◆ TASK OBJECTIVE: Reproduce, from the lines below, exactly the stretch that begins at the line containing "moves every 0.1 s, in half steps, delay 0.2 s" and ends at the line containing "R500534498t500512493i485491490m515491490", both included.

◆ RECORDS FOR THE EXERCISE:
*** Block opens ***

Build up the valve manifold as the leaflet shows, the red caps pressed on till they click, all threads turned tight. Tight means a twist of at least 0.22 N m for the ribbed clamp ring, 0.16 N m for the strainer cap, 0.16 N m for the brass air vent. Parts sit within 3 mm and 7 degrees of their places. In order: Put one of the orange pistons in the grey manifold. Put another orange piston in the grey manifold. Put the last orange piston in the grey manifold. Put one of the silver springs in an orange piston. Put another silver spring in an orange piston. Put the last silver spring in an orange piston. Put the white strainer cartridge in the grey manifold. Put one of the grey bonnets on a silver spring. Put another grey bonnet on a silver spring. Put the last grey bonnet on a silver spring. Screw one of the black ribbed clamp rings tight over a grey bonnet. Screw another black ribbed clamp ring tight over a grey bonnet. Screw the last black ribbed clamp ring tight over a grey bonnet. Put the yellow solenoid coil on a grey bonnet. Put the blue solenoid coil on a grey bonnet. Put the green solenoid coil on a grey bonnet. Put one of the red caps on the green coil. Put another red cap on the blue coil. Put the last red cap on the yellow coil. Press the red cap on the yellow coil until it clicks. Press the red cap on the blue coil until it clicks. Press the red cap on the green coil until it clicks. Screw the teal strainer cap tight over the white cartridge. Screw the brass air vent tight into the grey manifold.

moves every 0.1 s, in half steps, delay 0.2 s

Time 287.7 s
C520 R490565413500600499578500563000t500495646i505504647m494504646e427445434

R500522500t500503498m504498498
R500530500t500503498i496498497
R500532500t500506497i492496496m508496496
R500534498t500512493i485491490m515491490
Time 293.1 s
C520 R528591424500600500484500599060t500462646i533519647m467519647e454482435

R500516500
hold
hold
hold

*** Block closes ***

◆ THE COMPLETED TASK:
moves every 0.1 s, in half steps, delay 0.2 s

Time 287.7 s
C520 R490565413500600499578500563000t500495646i505504647m494504646e427445434

R500522500t500503498m504498498
R500530500t500503498i496498497
R500532500t500506497i492496496m508496496
R500534498t500512493i485491490m515491490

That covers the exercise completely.